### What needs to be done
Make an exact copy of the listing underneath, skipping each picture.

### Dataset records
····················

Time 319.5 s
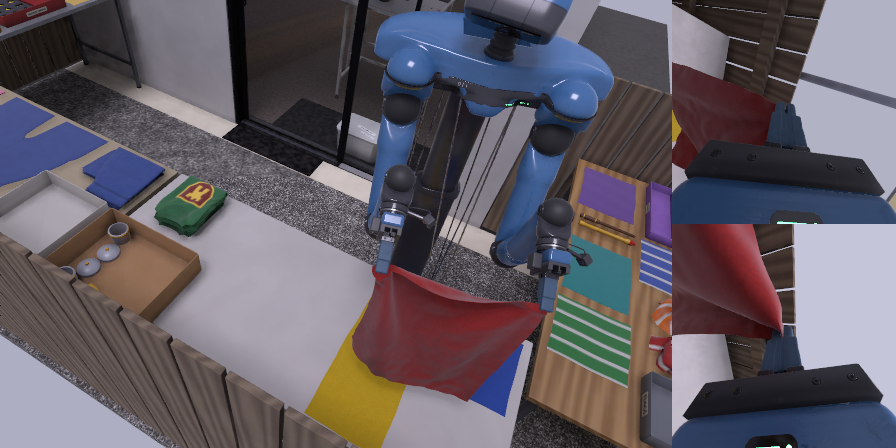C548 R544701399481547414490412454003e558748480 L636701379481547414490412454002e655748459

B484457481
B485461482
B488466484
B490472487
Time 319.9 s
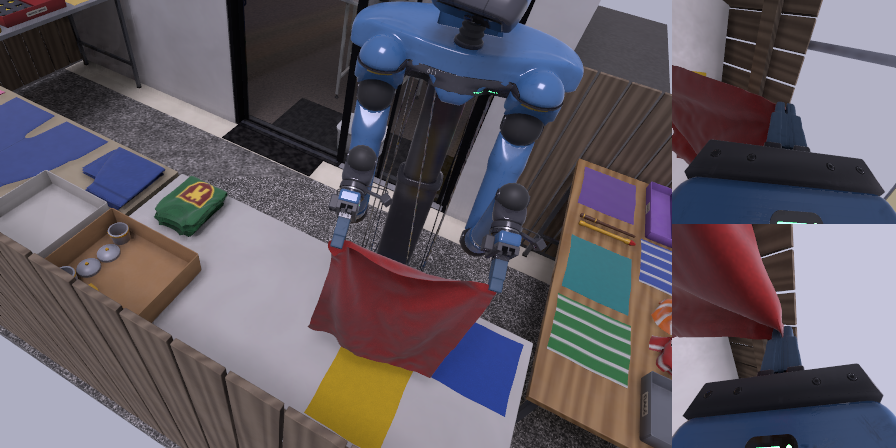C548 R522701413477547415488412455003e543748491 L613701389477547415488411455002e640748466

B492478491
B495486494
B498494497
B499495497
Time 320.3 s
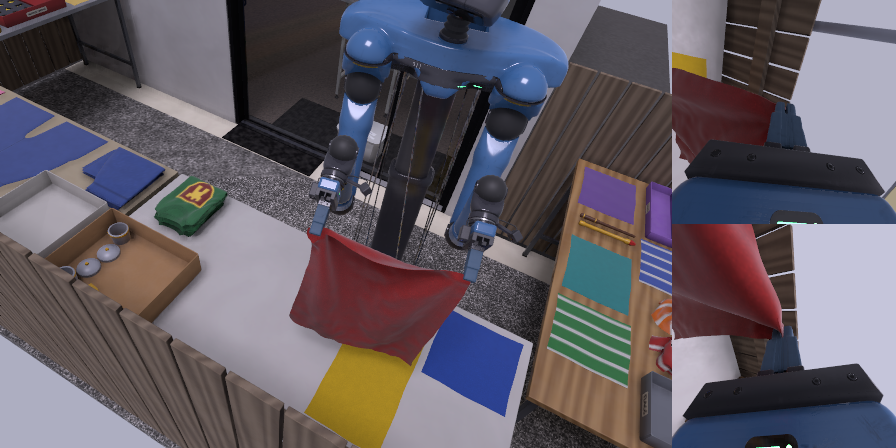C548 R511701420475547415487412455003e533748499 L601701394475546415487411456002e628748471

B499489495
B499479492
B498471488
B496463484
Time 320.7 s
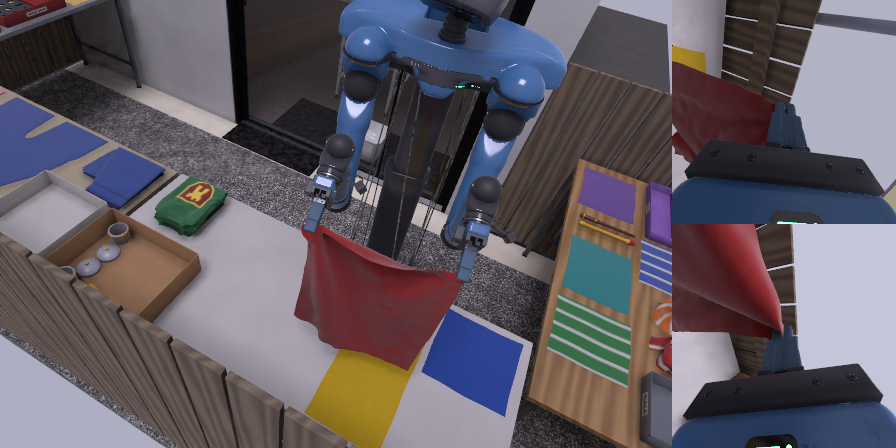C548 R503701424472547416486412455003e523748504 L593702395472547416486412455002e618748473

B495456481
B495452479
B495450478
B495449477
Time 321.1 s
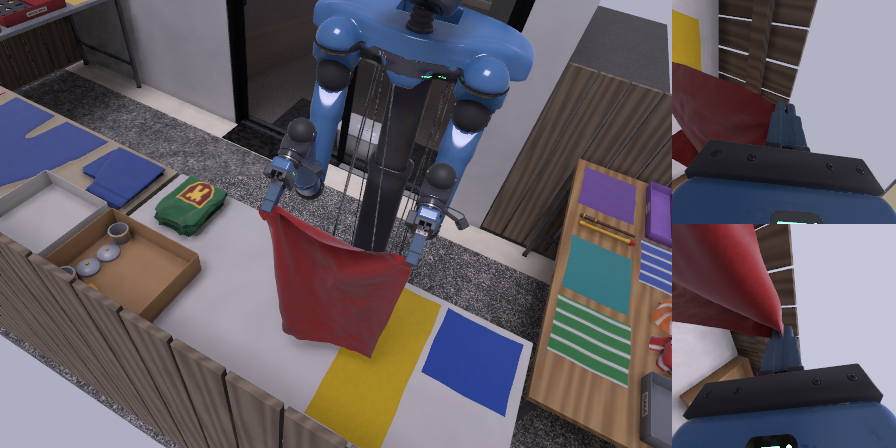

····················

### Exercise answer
Time 319.5 s
C548 R544701399481547414490412454003e558748480 L636701379481547414490412454002e655748459

B484457481
B485461482
B488466484
B490472487
Time 319.9 s
C548 R522701413477547415488412455003e543748491 L613701389477547415488411455002e640748466

B492478491
B495486494
B498494497
B499495497
Time 320.3 s
C548 R511701420475547415487412455003e533748499 L601701394475546415487411456002e628748471

B499489495
B499479492
B498471488
B496463484
Time 320.7 s
C548 R503701424472547416486412455003e523748504 L593702395472547416486412455002e618748473

B495456481
B495452479
B495450478
B495449477
Time 321.1 s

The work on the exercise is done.